'Tape loops of the field recordings as well as new music composed for the project were soaked in tubs of polluted Lea river water – duckweed, decaying leaves, oil slicks and all – for a month. When replayed, the loops slowly disintegrated, the river etching new channels and tributaries onto the tape, which slowly peeled off and faded away. The negatives of the film photographs were given the same river water treatment, with their prints developing odd new microscopic marks, layers and flares.'
Whilst Rob's music contains physical traces of the landscape, Laura Cannell reworks fragments of early music - Hildegard of Bingen, The Cantigas de Santa Maria, Henry VIII. Her album, Quick Sparrows Over The Black Earth, is named after one of those extraordinary condensed poems in Anne Carson's If Not, Winter: Fragments of Sappho. She plays two recorders simultaneously and reconfigures her bow so that it is impossible to lift it from the violin strings, creating a continuous drone. One of the recorder tunes, she explained, echoes "the sound of deer barking in the woods by my house" - it was a lonely sound, floating out in the cold air under the church's high bare ceiling. In her sleevenotes for Quick Sparrows Over The Black Earth she writes about the experience of recording the music in a different church, standing isolated in the Norfolk landscape:
'The cold winter daylight
pouring through clear leaded windows
The wind shifts against the stone walls
It bangs on the ancient oak door
Like the clang of a distant wherry
over the marshes...'
Finally Richard Skelton and Autumn Richardson took to the stage to perform the forthcoming album Belated Movements for an Unsanctioned Exhumation August 1st 1984. They were dressed, as Luke Turner says in his review in The Quietus, 'for a mildly blustery day on the tops, with sturdy jackets and solid knitwear'. We still had our coats on in the audience - there was something chilling about this dark church, with its candle-lit paintings of Christ suffering on the way to the crucifixion. Lindow Man, the bog body exhumed in 1984 may have died at the same time; the British Museum website dates his horrific ritual killing to between 2 BC and AD 119. It would be a very different experience to the concert I wrote about here last year, where Richard played with the Elysian Quartet in another church, St Lukes, against a backdrop of leaves. ‘We will begin with a collective symbolic descent into the soil', Richard had said in an interview a week earlier, 'to the fox’s “earth beneath earth”, from where we’ll summon “Canis, Lynx, Ursus” and return, with great violence, to the surface.’

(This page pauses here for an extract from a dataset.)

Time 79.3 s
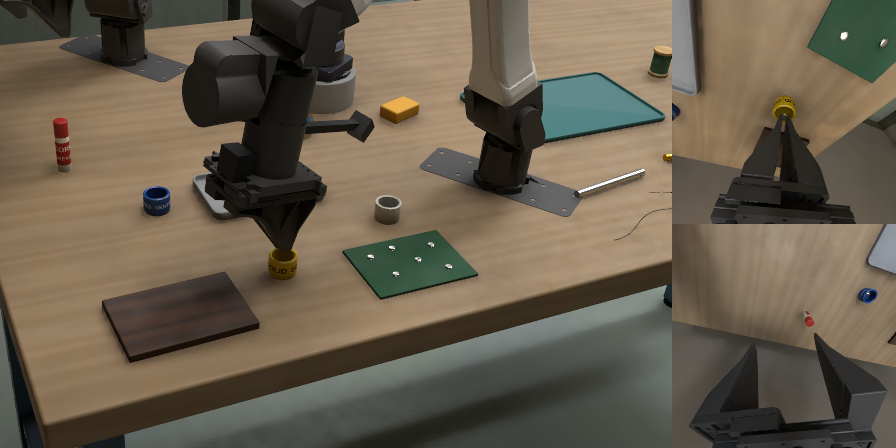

Listening to the first piece, ‘Petition for Reinterment’, it was apparent that the music would change very slowly. As Richard describes it, this string elegy 'gently begins to disintegrate, to distend and rot, as if the music itself is being subsumed in soil and subjected to the natural cycles of decay and renewal. It is interesting to note that, whilst the skin of bog-bodies is often very well preserved, the bones undergo a process of decalcification - they literally dissolve from within.' Eventually the music subsided with a kind of tolling sound and then merged into the second movement which I have embedded below, ‘To Your Fox-Skin Chorus’. This refers to the arm covering on Lindow Man (the title is from an Edmund Gosse poem 'Old and New', contrasting BC and AD). Once this too had receded there was a final slow build of intense, unsettling sound, with an insistent skewed keyboard pattern under the churning treated noise of a disinterred violin. This last movement represents a 'downward delving to the bones of animals long made extinct in England by humans: the wolf, lynx and bear - animals that haunt the popular imagination.' How long this lasted it would be hard to say. Then, suddenly, the gale of sound abated and the last remnants of music faded gradually back into the ground.